Conservação marinha em Portugal: que futuro?

A coordenadora de Poluição e Clima da Sciaena, Ana Matias, defende a necessidade de ação urgente para proteger os oceanos.

Conservação marinha em Portugal: que futuro?

Que Portugal é uma nação marítima é frequentemente trazido para a discussão quando se fala de políticas de conservação marinha. Sabemos que a extensão de uma linha costeira ou de uma ZEE [Zona Económica Exclusiva] é diretamente proporcional à responsabilidade de proteger o meio marinho. Mas será mesmo assim?

Por cá, a Lei de Bases do Clima, aprovada no final de 2021, reconheceu finalmente o oceano como um potente aliado no combate às alterações climáticas, tendo reconhecido também a necessidade de atividades de restauro ecológico e a designação de (mais) áreas marinhas protegidas para proteção de ecossistemas vulneráveis.

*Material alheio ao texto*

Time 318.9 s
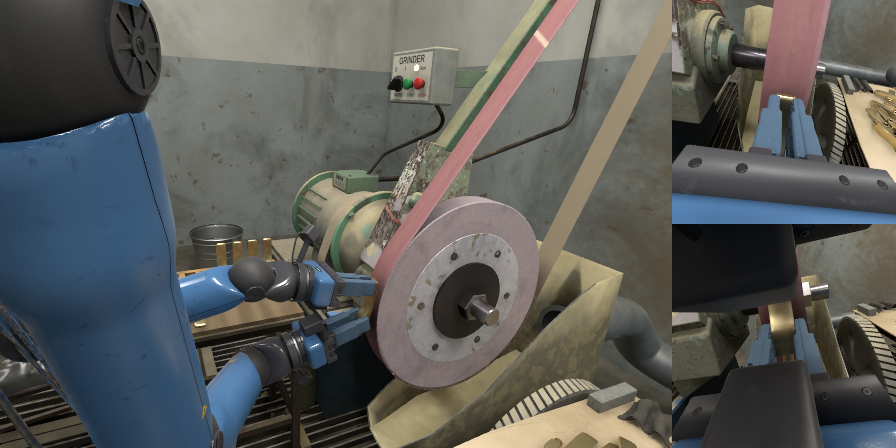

Mais e mais informação sobre a ligação entre oceano e clima tem-nos sido dada a conhecer. Sabemos já, por exemplo, que metade do oxigénio que respiramos é produzido no oceano. No entanto, o dado que talvez mais nos diga sobre a importância de um oceano saudável e resiliente para a manutenção das condições de habitabilidade no planeta é o facto de ter absorvido mais de 90% do calor produzido por mão humana desde os anos 70. Dados dizem que se os primeiros 10 km da atmosfera tivessem absorvido a mesma quantidade de calor que os dois primeiros quilómetros do oceano absorveram, o planeta já teria aquecido 36ºC. É este efeito tampão, ou seja, a capacidade do oceano de absorver este calor sem aumentar significativamente a sua temperatura, que nos permite ainda habitar a Terra.

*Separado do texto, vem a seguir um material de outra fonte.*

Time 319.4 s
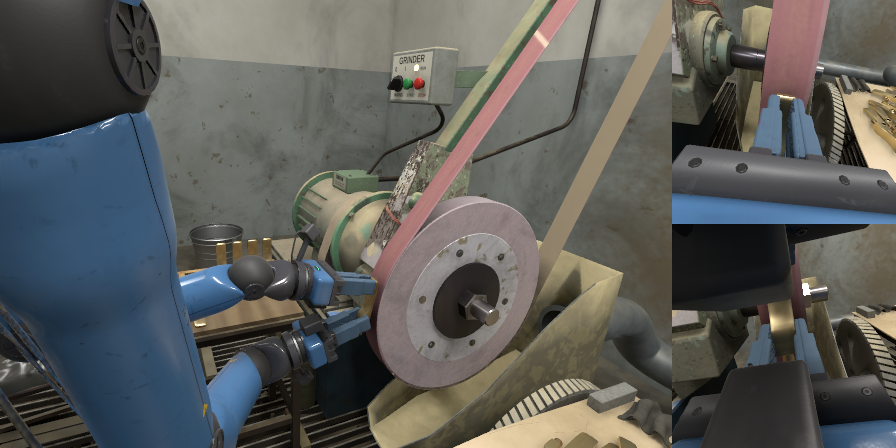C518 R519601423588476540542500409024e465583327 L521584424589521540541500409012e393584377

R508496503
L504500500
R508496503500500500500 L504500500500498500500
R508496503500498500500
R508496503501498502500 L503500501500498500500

Se Portugal é progressista em algumas políticas em prol da defesa do ambiente, a verdade é que tardamos a implementar outras. Veja-se o caso da mineração em mar profundo. Esta é uma das atividades emergentes que mais ameaça o oceano. Os impactos da mineração em mar profundo são de várias ordens – no fundo marinho, nos habitats muito pouco conhecidos das profundidades abissais, nas cadeias tróficas, na ecologia das espécies de profundidade, entre outros. No entanto, também o impacto desta atividade no combate à crise climática tem que ser falado. A mineração em mar profundo, a iniciar-se, irá levantar grandes quantidades de sedimento repleto de carbono que se foi acumulando ao longo de milhões de anos nos fundos marinhos. No mesmo momento em que as palavras de ordem são para manter (e mesmo aumentar) os reservatórios naturais de carbono, a Humanidade não pode definitivamente dar-se ao luxo de destruir um dos maiores sumidouros que temos.

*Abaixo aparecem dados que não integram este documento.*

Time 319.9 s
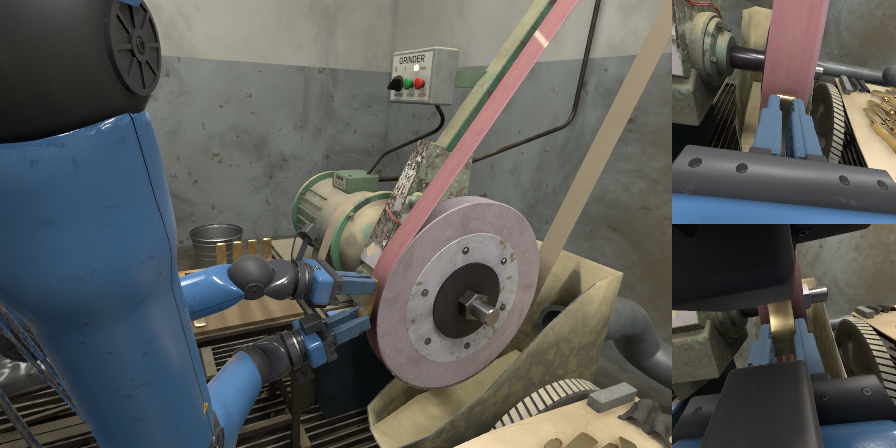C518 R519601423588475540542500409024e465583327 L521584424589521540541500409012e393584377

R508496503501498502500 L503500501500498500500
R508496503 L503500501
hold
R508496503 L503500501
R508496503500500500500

Os Açores, região já anteriormente identificada com um dos locais mais apelativos para extração de minérios na Europa, acabam de aprovar por unanimidade uma resolução que recomenda ao Governo regional a implementação de uma moratória à atividade até 2050. Portugal deve seguir a vontade expressa pelo arquipélago e colocar-se na frente da proteção do mar profundo. Uma moratória nacional, mais do que necessária, é urgente.

A proteção do oceano não se pode esgotar em palavras e em compromissos longevos. Ação é precisa agora e sem demoras; a crise climática e a crise da biodiversidade não ficarão à espera de consensos políticos.